Là est aussi l’origine de sa civilisation. De ses langues – slaves, germaniques, celtiques, romanes – toutes dérivant d’une origine commune. De leur vocabulaire, de leur syntaxe. Là est aussi la source d’une cosmogonie partagée. Et d’une organisation sociale structurée autour de la hiérarchisation et de la distinction des fonctions de souveraineté (magico-religieuse) de défense (extérieure et intérieure) et de production et de reproduction. Et d’une conception du monde fondée sur la représentation et sur l’incarnation comme sur le respect dû aux femmes.

2) Pour protéger cet espace les Européens ont dû lutter contre le monde extérieur. Il y eut la lutte de l’Orient contre l’Occident. Avec la victoire des libertés grecques contre l’empire perse. La victoire de la raison romaine face à Carthage. La victoire des Romains et de leurs alliés barbares face aux hordes hunniques venus d’Asie. Puis durant quatorze siècles la chrétienté et l’islam s’affrontèrent à travers la Reconquista de la péninsule ibérique, les Croisades et la lutte contre le Grand Turc.

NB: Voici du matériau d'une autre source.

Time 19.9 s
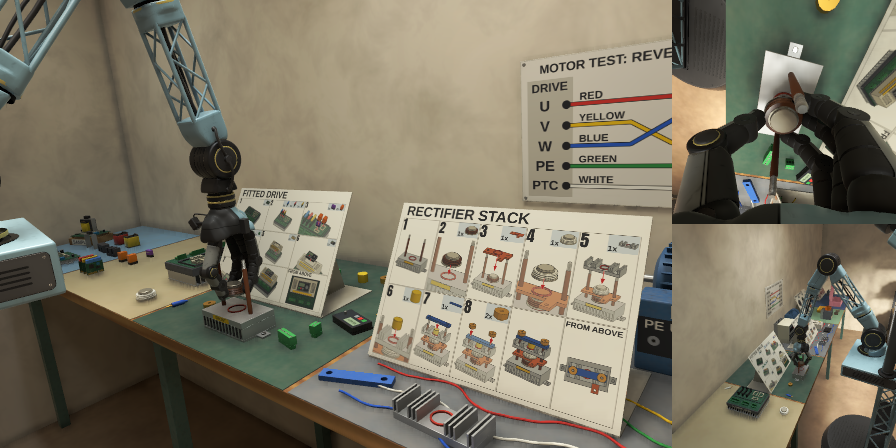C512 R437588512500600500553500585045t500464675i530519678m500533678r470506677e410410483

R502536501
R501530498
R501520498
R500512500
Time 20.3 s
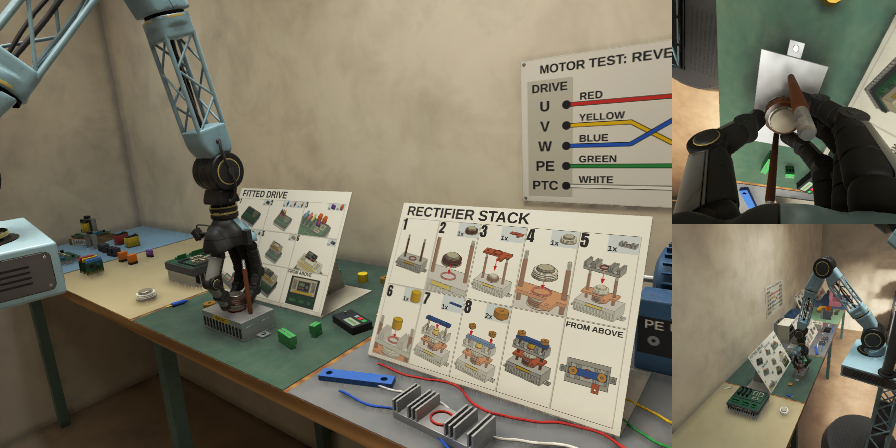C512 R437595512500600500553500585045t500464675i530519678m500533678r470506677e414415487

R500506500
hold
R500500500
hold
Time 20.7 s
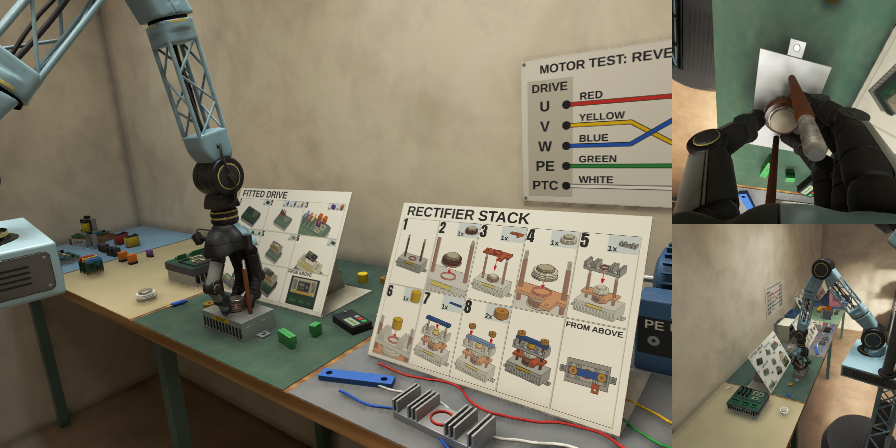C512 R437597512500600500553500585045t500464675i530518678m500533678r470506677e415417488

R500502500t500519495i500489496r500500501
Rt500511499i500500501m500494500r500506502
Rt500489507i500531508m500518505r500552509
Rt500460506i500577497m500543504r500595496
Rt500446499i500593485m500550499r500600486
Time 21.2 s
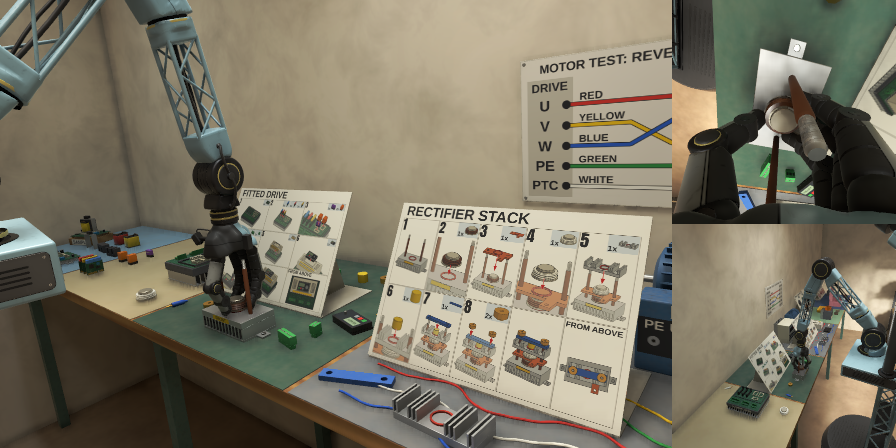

3) Mais ces conflits incessants n’ont pas changé la substance de la population européenne. Ce qu’on appelle les Grandes invasions- du IVe au IXe siècle – ont certes renforcé l’apport germanique et nordique dans le centre et le sud de l’Europe mais sans changer fondamentalement la substance de l’Europe. A l’intérieur de l’espace européen le peuplement est resté européen. La Horde d’or a marqué de son empreinte la Russie mais les Mongols n’ont laissé aucune trace à l’ouest de l’Europe. Les invasions arabes n’ont que très peu modifiés le peuplement des rives de la Méditerranée. Les traces de gènes subsahariens qui en sont les marqueurs sont quasiment absents d’Europe sauf sur certaines côtes du sud de l’Espagne, de la Sicile ou de Calabre.

4) Bref le peuplement de l’Europe est resté exclusivement européen jusqu’en 1960. A partir de là tout a basculé. Les Européens se sont retirés d’Afrique et du monde indo-pakistanais. Mais le monde africain et musulman a commencé à migrer vers l’Europe.

Ce sont les ex-puissances coloniales qui ont été les premières concernées : France, Grande Bretagne, Belgique, Pays-Bas suivis par l’Allemagne et les pays du nord de l’Europe, la Scandinavie et l’Irlande. On peut distinguer les contours d’une Europe envahie. En voici les causes.

L’Europe envahie : l’Europe de l’ouest et du nord

5) L’immigration est voulue par de puissantes forces économiques et idéologiques. Le patronat a toujours soutenu l’immigration dans laquelle il voit un moyen efficace de peser à la baisse sur les salaires. De leur côté beaucoup d’immigrés espèrent mieux vivre dans les pays européens que chez eux : soit en y trouvant des emplois et/ou en y accédant à des régimes sociaux généreux.

Ces logiques économiques sont servies par l’idéologie dominante fondée sur le socle des droits de l’homme. Chacun individu d’où qu’il vienne et quelle que soit sa nationalité est censé disposer des mêmes droits. Tout homme indépendamment de ses origines – nationales, ethniques, culturelles, religieuses, civilisationnelles est censé être « remplaçable ».

C’est ce que l’écrivain français Renaud Camus nomme le « remplacisme global ».

Tout ceci constitue la base de la doxa de l’Europe envahie qui s’impose par la propagande médiatique et la tyrannie des juges baptisée « Etat de droit ». Le tout sur fond de repentance et de culpabilisation pour le passé guerrier, colonial et esclavagiste des Européens !

Tous ceux – hommes politiques ou journalistes – qui se sont opposés à cela ont été diabolisés.

Les conséquences en sont terrifiantes.